Check out this video for how it works.

 
How to use Peek

1) Download Peek on your iPad 2, and launch the app. Sign in with your Evernote account (you do have one, right….if not go make one at evernote.com STAT!)

2) In evernote (on your phone or computer), make a new notebook and make some flashcards. The title field contains the clue (ie what will be on the bottom of your screen) and the body contains the answer or whatever you would put on the reverse side of your paper-flashcard. The body can contain text, images, you can record sound….very flexible! See my example cards below.

3) Once you’re done/want to try them out, go back to Peek and add your notebook by clicking on the add button, and change to “my notebooks” view and you should see the notebook you just made.

4) That’s it. Click on the notebook and start using Peek.

Notebooks

The notebook screen showing how you can add some of evernote sample flashcard packs as well as your own (mine is called Cancer Drugs in case you couldn't tell!)

Here are 2 quick examples of my flashcards:

Info about 5FU

A plain text one - you can get quite a lot of text in there!

Flashcard about doxorubicin

Cool-you can include both text and a picture. Shame the picture isn't automatically scaled to the allowed size though!

 
The verdict?

This worked just as promised – fun way to memorize stuff, simple enough to setup, easy to test yourself and mark as incorrect if you got it wrong (So far I haven’t made any mistakes, but I figured out if you click anywhere on the screen, the check boxes toggle between correct and incorrect). Supposedly you can re-test yourself on only the ones you got wrong.

Some things that could be improved:

1) There seems to be lacking an auto-update.  I first made a notebook with 4 cards and added it to play around with.

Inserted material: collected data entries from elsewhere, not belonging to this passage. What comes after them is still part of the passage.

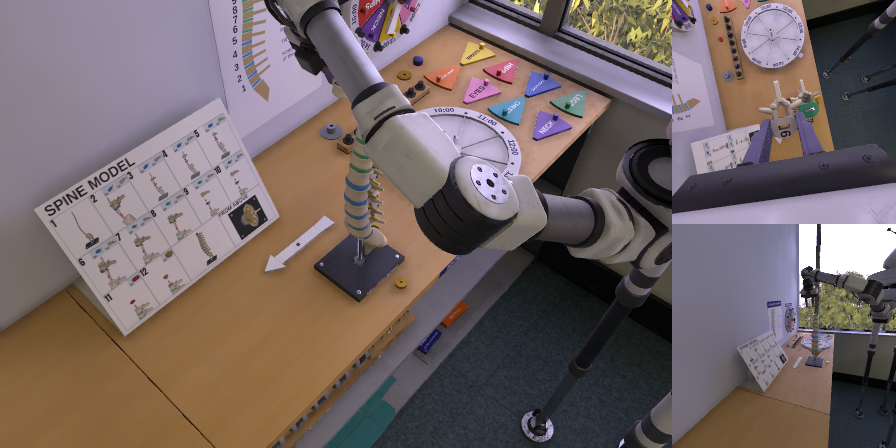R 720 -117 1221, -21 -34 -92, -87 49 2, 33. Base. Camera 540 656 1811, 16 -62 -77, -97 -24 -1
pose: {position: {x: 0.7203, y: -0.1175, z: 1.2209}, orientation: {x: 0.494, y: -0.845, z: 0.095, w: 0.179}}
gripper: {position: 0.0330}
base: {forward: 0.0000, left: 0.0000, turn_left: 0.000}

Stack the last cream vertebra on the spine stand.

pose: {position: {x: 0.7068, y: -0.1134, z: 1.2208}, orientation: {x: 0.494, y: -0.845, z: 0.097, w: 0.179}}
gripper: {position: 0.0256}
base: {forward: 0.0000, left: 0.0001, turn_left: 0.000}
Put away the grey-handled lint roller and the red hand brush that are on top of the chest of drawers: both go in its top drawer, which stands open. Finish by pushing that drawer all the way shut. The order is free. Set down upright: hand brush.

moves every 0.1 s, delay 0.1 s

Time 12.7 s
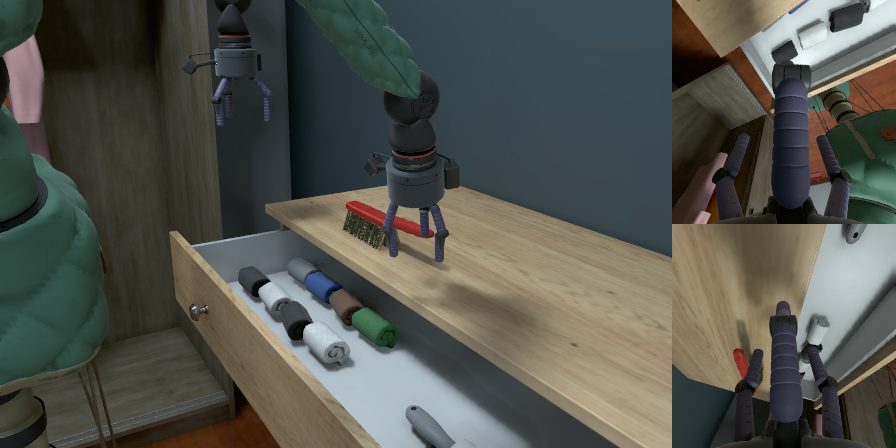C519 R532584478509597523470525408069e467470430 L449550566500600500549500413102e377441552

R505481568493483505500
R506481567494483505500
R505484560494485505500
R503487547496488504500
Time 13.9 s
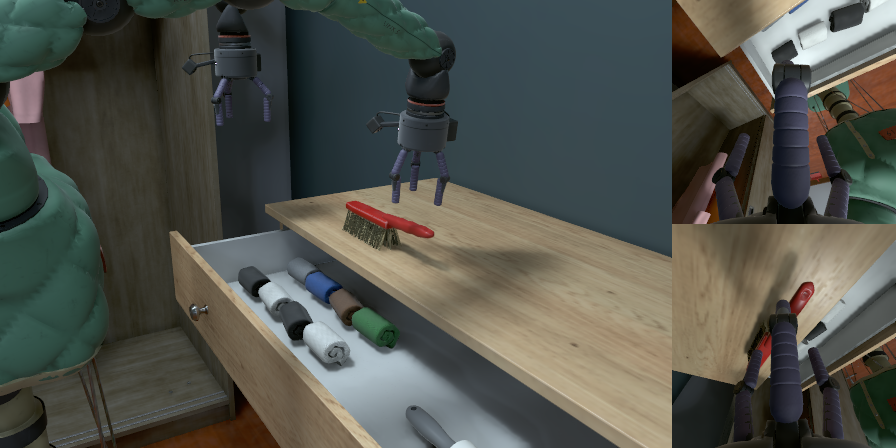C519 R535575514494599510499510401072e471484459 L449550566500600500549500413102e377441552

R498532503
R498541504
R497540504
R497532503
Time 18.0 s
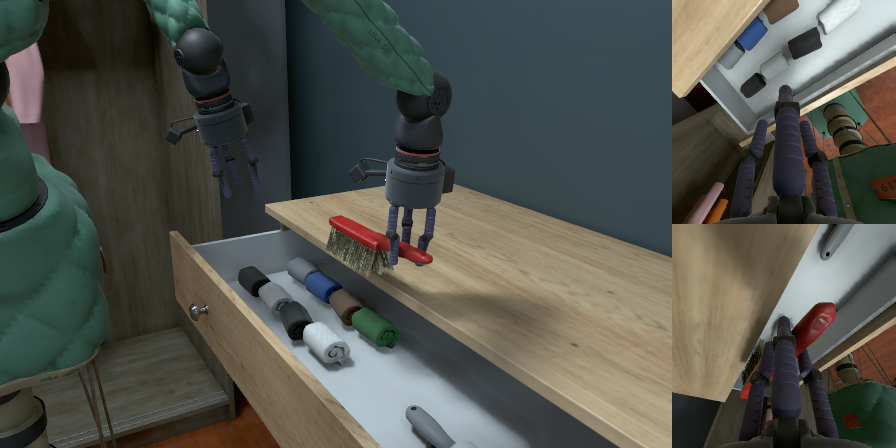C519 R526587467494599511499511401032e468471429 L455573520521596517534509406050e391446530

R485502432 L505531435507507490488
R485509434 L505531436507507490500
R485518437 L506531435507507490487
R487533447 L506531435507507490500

Then I went back and added 8 more, using my laptop to speed it up a bit since I was fact-checking in other tabs. When I went back to Peek, I expected to see the new cards, but I didn’t – the notebook didn’t auto-update. To get the latest version of the notebook, I had to delete the notebook (which you do by holding down on the notebook on the screen with all the notebooks and you get a delete notebook option) and re-add it.  When I attempted to re-add it, at first the notebook still says it only has the initial number of cards, but when selected, it flies up to the top and actually downloads the right cards. Seems like a minor programming thing that could cause some anxiety over data loss if you didn’t know.

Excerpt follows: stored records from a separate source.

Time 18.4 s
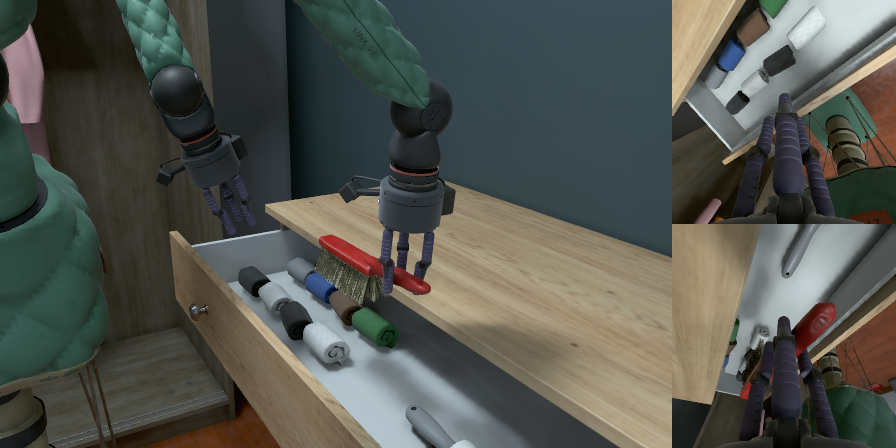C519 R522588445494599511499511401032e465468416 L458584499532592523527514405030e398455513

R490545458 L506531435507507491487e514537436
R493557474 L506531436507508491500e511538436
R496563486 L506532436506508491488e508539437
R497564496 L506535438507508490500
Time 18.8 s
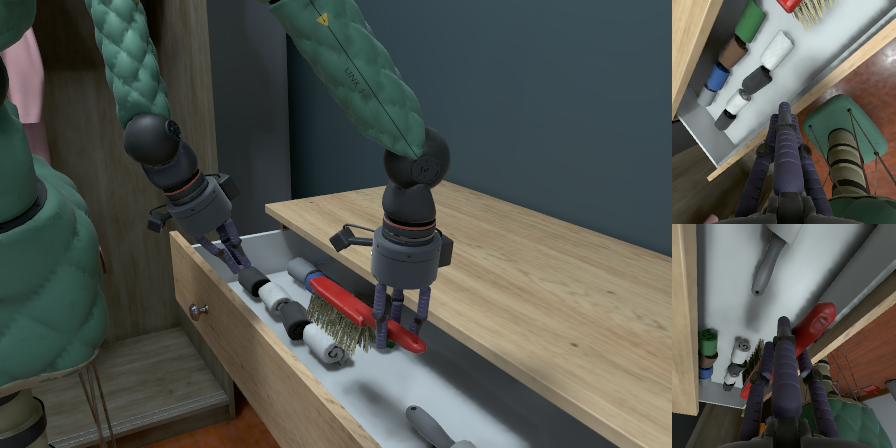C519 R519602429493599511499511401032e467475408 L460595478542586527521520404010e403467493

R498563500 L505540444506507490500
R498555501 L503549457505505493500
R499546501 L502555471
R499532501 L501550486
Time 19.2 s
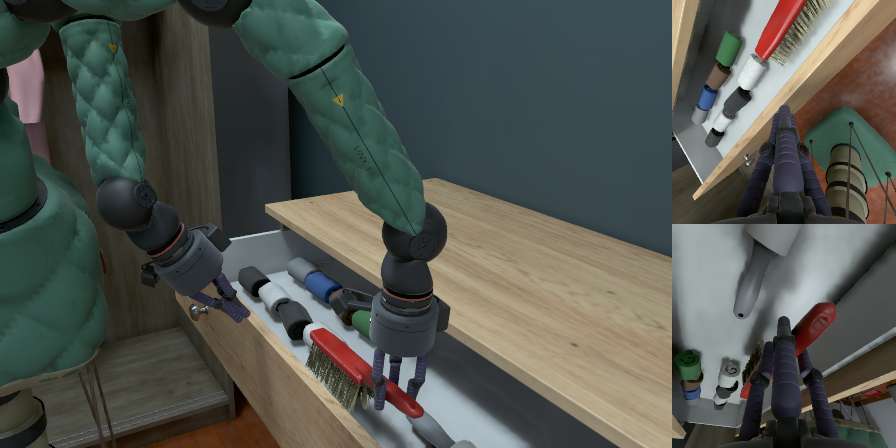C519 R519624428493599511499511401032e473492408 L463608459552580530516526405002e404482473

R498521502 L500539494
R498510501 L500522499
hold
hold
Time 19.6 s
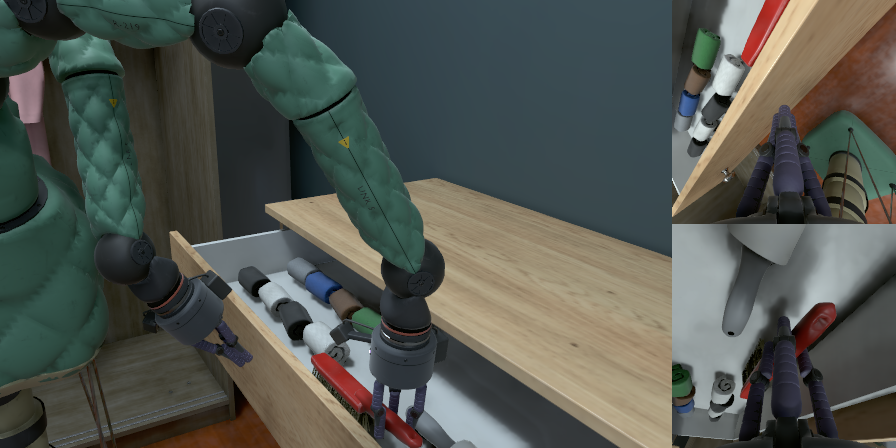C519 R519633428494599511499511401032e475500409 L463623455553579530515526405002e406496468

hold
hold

2) Secondly I think it would be great for users to be able to share their flashcards.   Other medically-inclined trainees may be interested in my deck were I to make a comprehensive collection of well-written ones and I could see companies such as the SAT review people even selling flash card decks. This would be a nice future option….and I’d like to be able to see and add other people’s too. (I’d get scientific nerdy ones to pass the time when I’m somewhere super early, since I HATE being late for anything!).

3) The picture scaling issue I identified in the doxorubicin card above – the picture I downloaded which was from Wikipedia is really  not that large. Would have been nice to have the option of scaling or a message in Evernote that images can only be up to X by X pixels or whatever so that users would photoshop their images to fit.

But overall, I think this app has great potential both for children and adults and is a clever use of the Smart Cover. Even just the process of making the cards has taught me a bunch. Who knew it would be so simple to study up on drugs?

What flashcards will you make?  Let me know what you think of the app if you have an iPad too.